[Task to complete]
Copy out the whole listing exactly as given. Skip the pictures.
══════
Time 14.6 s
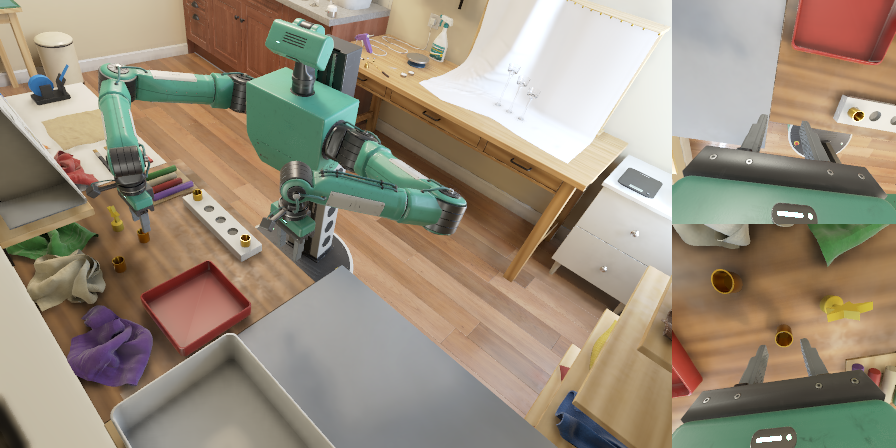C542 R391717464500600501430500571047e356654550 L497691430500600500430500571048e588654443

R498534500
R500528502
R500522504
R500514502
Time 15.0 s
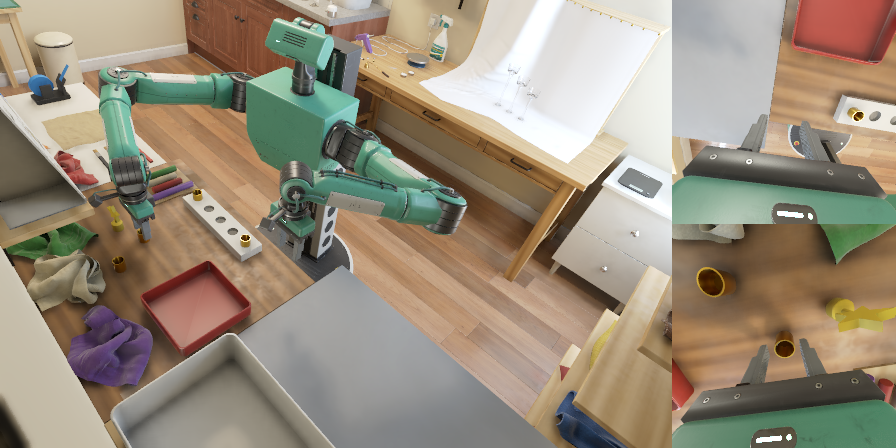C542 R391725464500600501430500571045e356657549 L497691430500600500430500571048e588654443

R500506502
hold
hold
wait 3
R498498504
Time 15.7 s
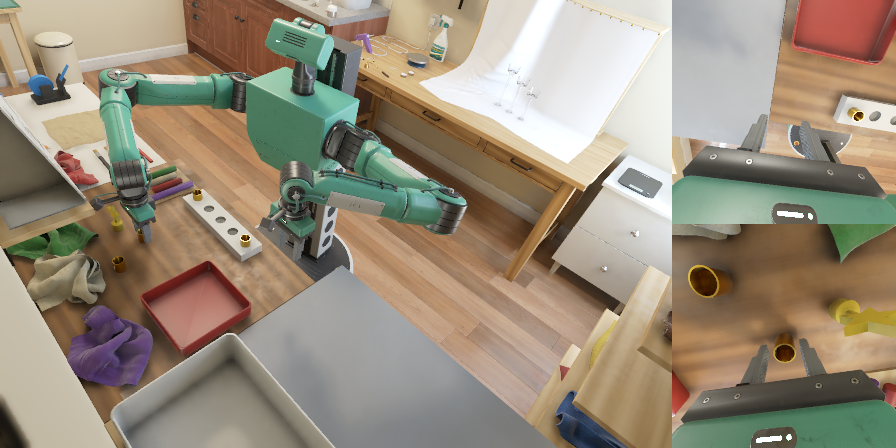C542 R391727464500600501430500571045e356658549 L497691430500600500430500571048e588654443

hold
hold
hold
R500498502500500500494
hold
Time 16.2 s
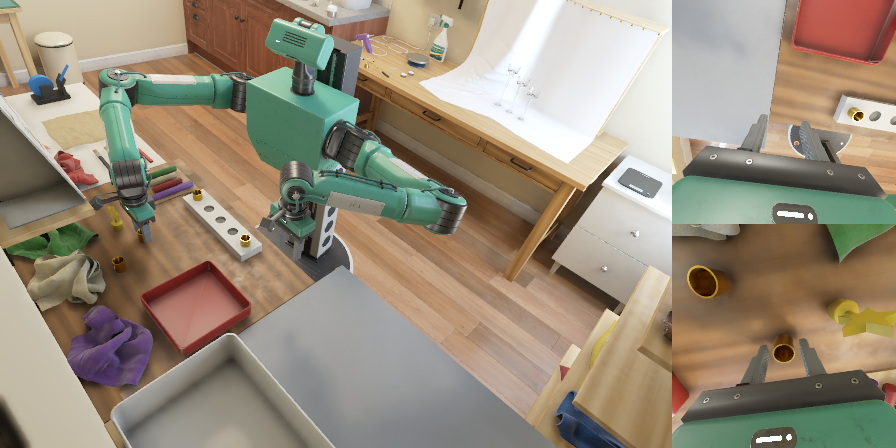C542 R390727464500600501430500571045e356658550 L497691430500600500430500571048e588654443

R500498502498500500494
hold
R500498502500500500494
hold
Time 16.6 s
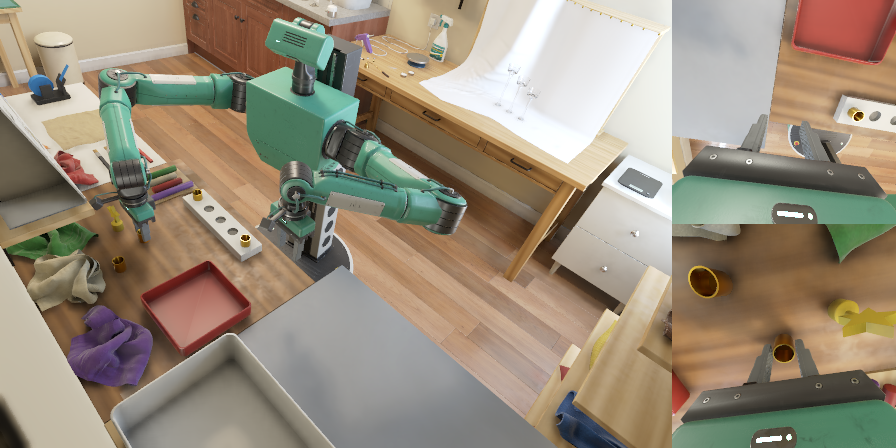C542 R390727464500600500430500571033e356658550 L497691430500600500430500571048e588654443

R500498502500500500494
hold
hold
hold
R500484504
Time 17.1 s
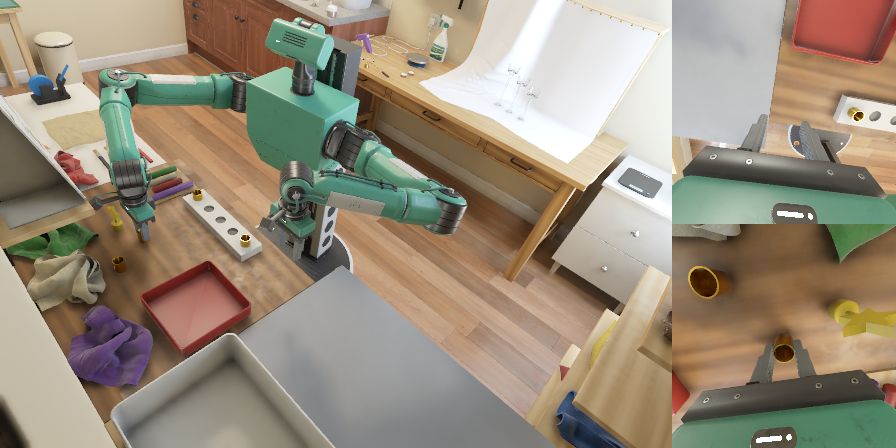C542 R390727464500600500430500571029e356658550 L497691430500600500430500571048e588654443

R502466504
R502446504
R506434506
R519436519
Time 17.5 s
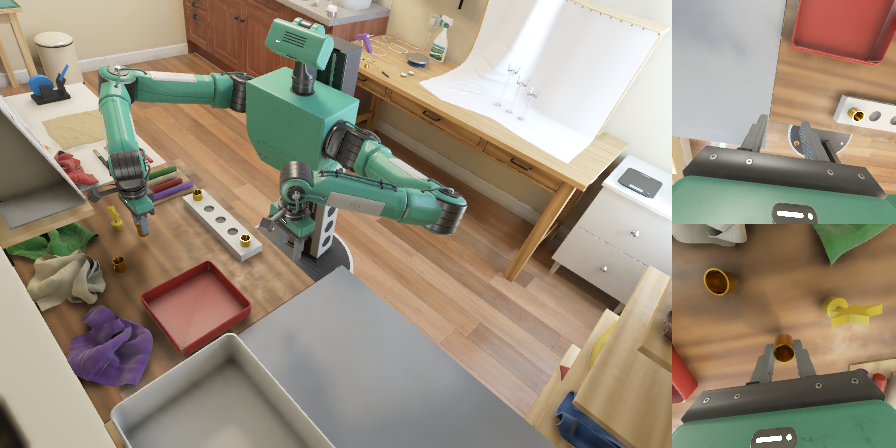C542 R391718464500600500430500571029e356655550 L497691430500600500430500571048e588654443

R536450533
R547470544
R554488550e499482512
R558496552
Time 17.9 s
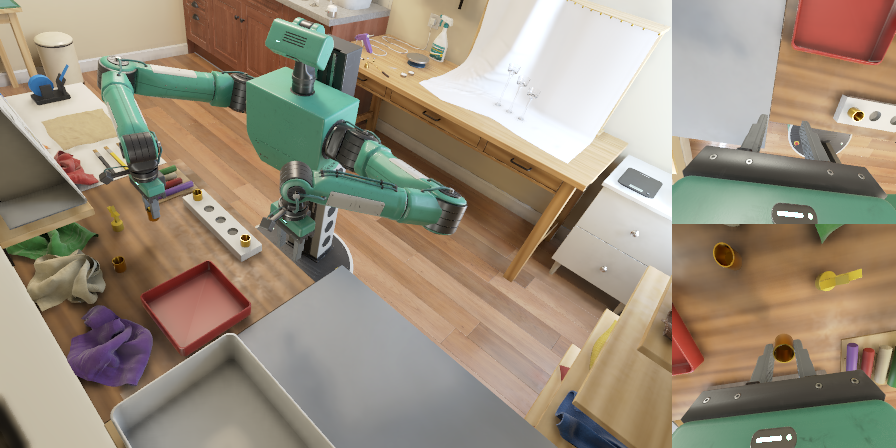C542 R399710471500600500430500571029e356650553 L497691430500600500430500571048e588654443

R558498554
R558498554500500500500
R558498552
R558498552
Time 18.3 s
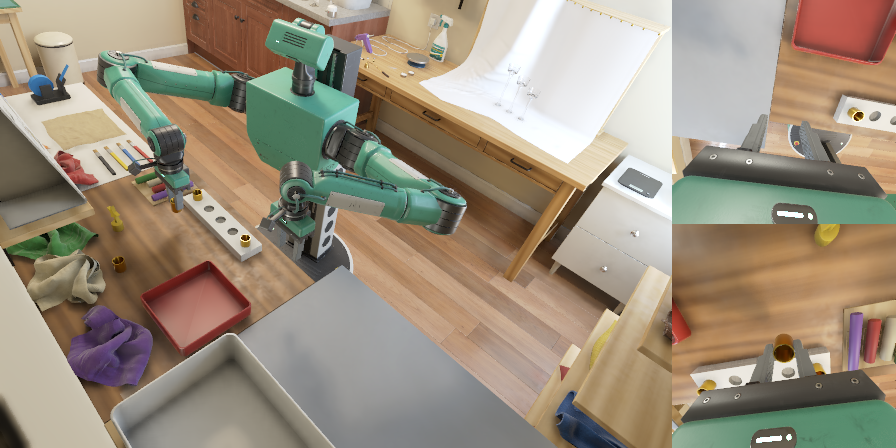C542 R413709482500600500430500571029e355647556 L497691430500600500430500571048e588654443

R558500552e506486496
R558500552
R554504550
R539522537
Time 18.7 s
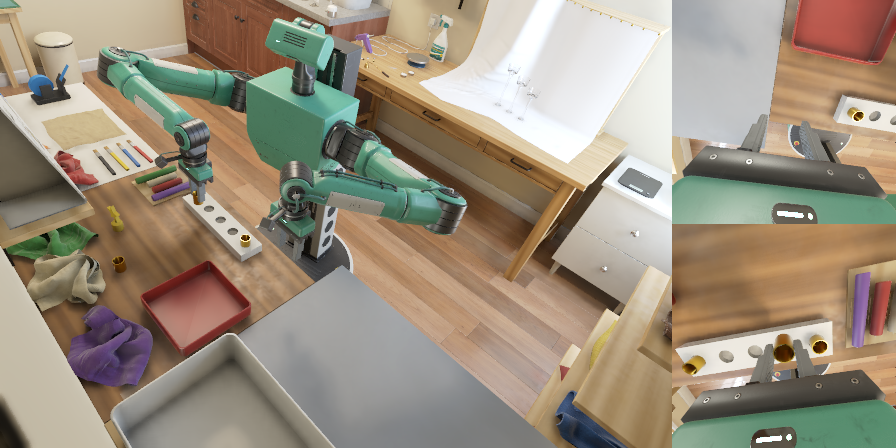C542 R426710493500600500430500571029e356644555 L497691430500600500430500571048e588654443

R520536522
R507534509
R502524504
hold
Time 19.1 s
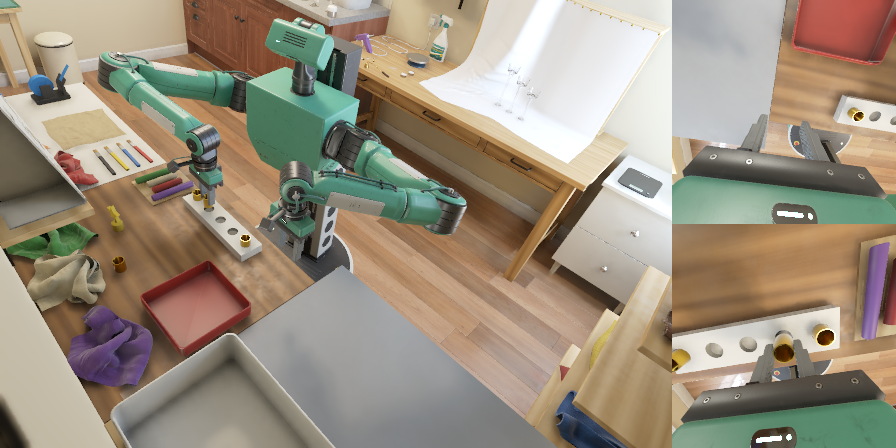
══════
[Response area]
Time 14.6 s
C542 R391717464500600501430500571047e356654550 L497691430500600500430500571048e588654443

R498534500
R500528502
R500522504
R500514502
Time 15.0 s
C542 R391725464500600501430500571045e356657549 L497691430500600500430500571048e588654443

R500506502
hold
hold
wait 3
R498498504
Time 15.7 s
C542 R391727464500600501430500571045e356658549 L497691430500600500430500571048e588654443

hold
hold
hold
R500498502500500500494
hold
Time 16.2 s
C542 R390727464500600501430500571045e356658550 L497691430500600500430500571048e588654443

R500498502498500500494
hold
R500498502500500500494
hold
Time 16.6 s
C542 R390727464500600500430500571033e356658550 L497691430500600500430500571048e588654443

R500498502500500500494
hold
hold
hold
R500484504
Time 17.1 s
C542 R390727464500600500430500571029e356658550 L497691430500600500430500571048e588654443

R502466504
R502446504
R506434506
R519436519
Time 17.5 s
C542 R391718464500600500430500571029e356655550 L497691430500600500430500571048e588654443

R536450533
R547470544
R554488550e499482512
R558496552
Time 17.9 s
C542 R399710471500600500430500571029e356650553 L497691430500600500430500571048e588654443

R558498554
R558498554500500500500
R558498552
R558498552
Time 18.3 s
C542 R413709482500600500430500571029e355647556 L497691430500600500430500571048e588654443

R558500552e506486496
R558500552
R554504550
R539522537
Time 18.7 s
C542 R426710493500600500430500571029e356644555 L497691430500600500430500571048e588654443

R520536522
R507534509
R502524504
hold
Time 19.1 s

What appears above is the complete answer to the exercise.